Rápidamente dejé el plato a un
costado mientras los demás seguían con su comida y entré a la casa a buscar a
mis hijos.
No los encontraba. Llamé a mi
esposa para que me ayudara y rio al igual que todos. El viejo estaba serio y
movía la cabeza en desaprobación.
—¿A alguien le importaría
ayudar a buscar a mis hijos? —pregunté un tanto molesto, por no decir que a
esas alturas comenzaba a sentir miedo de lo que estaba pasando.

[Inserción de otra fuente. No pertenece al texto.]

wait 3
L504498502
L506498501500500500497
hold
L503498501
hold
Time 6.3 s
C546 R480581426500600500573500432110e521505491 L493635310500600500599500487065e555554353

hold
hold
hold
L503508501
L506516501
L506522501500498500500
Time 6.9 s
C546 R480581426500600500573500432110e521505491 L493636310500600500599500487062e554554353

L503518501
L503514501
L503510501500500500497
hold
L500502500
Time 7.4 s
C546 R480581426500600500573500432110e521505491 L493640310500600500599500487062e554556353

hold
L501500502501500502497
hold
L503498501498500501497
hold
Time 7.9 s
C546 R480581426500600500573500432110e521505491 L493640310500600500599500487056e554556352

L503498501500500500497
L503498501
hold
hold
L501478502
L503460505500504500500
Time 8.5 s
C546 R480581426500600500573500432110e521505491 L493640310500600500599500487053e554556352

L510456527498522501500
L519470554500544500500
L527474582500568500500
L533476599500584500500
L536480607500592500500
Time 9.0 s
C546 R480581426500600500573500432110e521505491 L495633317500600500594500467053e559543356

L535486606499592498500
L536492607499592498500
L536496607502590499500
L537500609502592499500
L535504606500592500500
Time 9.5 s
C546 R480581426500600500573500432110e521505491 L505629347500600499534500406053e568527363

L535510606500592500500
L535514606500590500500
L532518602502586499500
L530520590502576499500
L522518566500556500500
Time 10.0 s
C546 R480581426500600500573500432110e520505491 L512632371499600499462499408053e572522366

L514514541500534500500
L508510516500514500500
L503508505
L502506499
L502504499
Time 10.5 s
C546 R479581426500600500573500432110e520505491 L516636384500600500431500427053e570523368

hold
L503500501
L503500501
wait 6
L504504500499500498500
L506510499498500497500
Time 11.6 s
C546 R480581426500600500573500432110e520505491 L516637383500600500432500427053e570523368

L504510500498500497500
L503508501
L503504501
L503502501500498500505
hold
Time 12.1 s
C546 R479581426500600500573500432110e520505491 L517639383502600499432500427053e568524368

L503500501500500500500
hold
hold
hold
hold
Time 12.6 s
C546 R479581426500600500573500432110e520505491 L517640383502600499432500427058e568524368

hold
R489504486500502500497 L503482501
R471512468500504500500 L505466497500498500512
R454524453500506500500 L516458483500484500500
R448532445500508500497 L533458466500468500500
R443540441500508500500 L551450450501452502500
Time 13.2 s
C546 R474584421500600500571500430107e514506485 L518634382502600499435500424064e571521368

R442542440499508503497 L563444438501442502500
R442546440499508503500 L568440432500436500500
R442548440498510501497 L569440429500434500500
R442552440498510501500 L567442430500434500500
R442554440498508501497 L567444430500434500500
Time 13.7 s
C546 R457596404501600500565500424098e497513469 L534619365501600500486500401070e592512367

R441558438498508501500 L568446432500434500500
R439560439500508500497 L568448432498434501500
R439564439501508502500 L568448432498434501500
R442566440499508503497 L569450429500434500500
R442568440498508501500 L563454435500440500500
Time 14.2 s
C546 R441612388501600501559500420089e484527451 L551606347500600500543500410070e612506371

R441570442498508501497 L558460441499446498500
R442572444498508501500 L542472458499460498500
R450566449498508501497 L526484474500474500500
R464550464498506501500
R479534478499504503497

No había visto
a ninguno de los niños hace mucho rato.
—Se quedaron en el mundo,
hijo. —contestó el anciano y miró hacia la puerta—. Deberían haberla cerrado
como dije, ya estamos fregados y muertos. Esto es el infierno.
Rápidamente, y sin importarme
lo que iban a decir, entré a la casa y me dispuse a cerrar la puerta corredera.
El viejo sonrió al ver lo que había hecho mientras todos los demás comenzaron a
gritar. El viejo de pronto señaló algo que estaba tras de mi y se tapó los
ojos.
No recuerdo más, solamente
sentí un gran peso sobre mi cabeza y hombros, hasta que desperté… sentado en la
mesa.
Todos comían muy alegres mientras los niños
jugaban sobre el césped. Me llevé las manos a la nuca y no sentí nada extraño,
tampoco me dolía la cabeza y todo parecía normal, salvo por que faltaba alguien
en la mesa.
—¿Dónde está don Arnaldo? —pregunté.
Al parecer mi pregunta no fue
bien recibida, ya que las miradas en respuesta no fueron, por decirlo de alguna
manera, cordiales.
Mi mujer me tomó del brazo.
—El caballero murió hace dos
meses, Fernando —me dijo—. De hecho, hoy sería el cumpleaños de él, es por eso por
lo que hoy quisimos hacer la comida. —Quede helado—. Este es él cuando era más
joven —dijo mientras el tal Pedro traía una fotografía y todos me observaban
extrañados con mi forma de actuar.
El caballero de la fotografía,
en blanco y negro, llevaba un traje gris claro y usaba un delgado bigote,
característico de aquellos años.
Pedí que me pasara el marco
con la imagen de hombre para verla bien. No cabía la menor duda que a esa
persona la había visto hace mucho tiempo en mi vida, que había remecido la vida
de un niño sin ni siquiera darse cuenta, ¿o no?
Estuve en silencio un largo
rato recordando lo que había vivido hace algunos instantes y aquella extraña
advertencia que aquel desconocido hombre, vestido de lujoso traje y lleno de
éxito, me había dicho en mi niñez.
Aún hoy, luego de seis meses de aquel incidente,
no puedo hacer más que cuestionarme constantemente de aquella experiencia. Pero
algo sí es totalmente indudable, tal como dijo mi padre aquella vez: el caballero de traje gris tenía razón.
La puerta debía ser cerrada.
Y la pregunta, que viene junto
con aquella respuesta, es aun más atemorizante y todavía me provoca noches de
desvelo y angustia:
¿De qué lado de la puerta estoy ahora?